中國今天的強大,也得益于改革開放。但打開國門的同時,也飛進來了一些洋腔洋調的蒼蠅蚊子,以至于時下仍有一些人把西方的“憲政民主”奉為瑰寶,并作為評判歷史、針砭時政的價值尺度。
對此,我曾在《某些人借機抬高法學教授龔祥瑞的政治隱情》(鏈接:https://www.hswh.org.cn/wzzx/llyd/zz/2023-12-02/85221.html)一文中,推薦鄭志學同志的力作《認清“憲政”的本質》(《黨建》2013年第5期)。
為什么要贊同鄭志學同志的觀點?
我在長篇紀實文學《心路滄桑——從國民黨六十軍到共產黨五十軍》(四川人民出版社2017年再版)第四章第1節講述了一個1946年的真實故事:
兩天后,在一次關于解放區民主制度的討論中,一位(起義)軍官一邊頻頻點頭,一邊提出了一個令盧昭始料不及的怪問題:“哦,民主,民主!解放區有幾種報紙?”
(解放軍干部)盧昭有點丈二和尚摸不著頭腦:“好像只有《東北日報》。”
“大后方有幾種報紙?”軍官繼續問道。
“別的地方我不知道。我離開昆明的時候,昆明有《中央日報》《民國日報》《云南日報》……”
“現在就更多了,還有《大公報》《平民報》《正義報》《掃蕩報》……有十來種吧?”另一位軍官插話。
盧昭納悶,他問這個干啥?
提問者狡黠地一笑,伸出了一個手指頭:“大后方有多種報紙,各黨派可以通過輿論隨時監督、批評中央政府。你們解放區只有一種報紙,這能叫民主嗎?”
盧昭年幼時曾患有口吃,參加八路軍后,經常深入群眾,在眾目睽睽之下演講抗日救國的道理,日久天長,練就了機關槍似的“鐵嘴”。軍官的提問使他又張口結舌了,上下嘴唇顫了好一陣子,始終沒吐出一個字來。
軍官們都笑了。
這一笑,刺激了盧昭敏感的自尊。
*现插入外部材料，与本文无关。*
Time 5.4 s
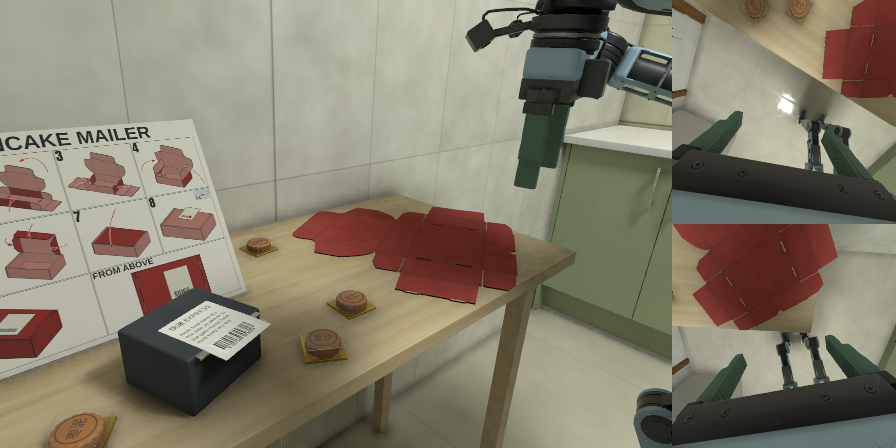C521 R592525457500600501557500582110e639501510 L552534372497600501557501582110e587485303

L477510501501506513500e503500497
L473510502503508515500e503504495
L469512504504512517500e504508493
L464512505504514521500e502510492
驚醒的自尊,又激活了大腦深處瞬間被抑制了的思維細胞,他幾乎一口氣將一串連珠炮式的反問“回敬”了對方:“土豪劣紳殘酷地盤剝貧苦農民,解放區有嗎?討小老婆、發國難財的貪官污吏,共產黨內有嗎?抓壯丁、買賣壯丁、吃空額、喝兵血、打罵士兵、殘殺逃兵等封建舊軍制,八路軍、新四軍有嗎?國民黨統治區的報紙固然比解放區多,但在這些最基本的問題上,他們給過人民群眾多少權利?這些最基本的生存問題不解決,空談輿論監督,于人民群眾何益?”
(起義)軍官都不笑了。提問的人,無言以對。
那年頭的共產黨人,都這樣理直氣壯!
盧昭離休前曾任西南財經學院黨委副書記、成都科技大學副校長等職
以下一段話,我準備在條件允許時,補進《心路滄桑》:
現實生活中的民主是具體的。不同的民主訴求通常基于不同的社會地位——當年的盧昭,回應舊軍官“普世價值”式的質問所展示的,正是基于“簡單事實”(恩格斯:《在馬克思墓前的講話》)的具體民主:別墅里要維持“小朝廷”利益的龍云、盧漢,更關注權貴精英的“決策權”;軍官宿舍里有文化又有點“余錢剩米”的下級軍官,更關注基于自我感受而直抒胸臆的“話語權”;而草棚里整日挨打受罵的廣大士兵群眾和他們備受盤剝的家人,更關注有口飯吃、不被隨意殘殺的“生存權”。
而這,正是被西方“憲政民主”遮蔽的、反映不同“民主”階級本質的、不被“亭子間”文人墨客關注的“簡單事實”。
也正是基于這“簡單事實”,改造國民黨起義部隊政治整訓的核心內容——控訴舊社會、控訴舊軍隊的“控訴運動”,才在歷史文獻中被稱之為“民主運動”。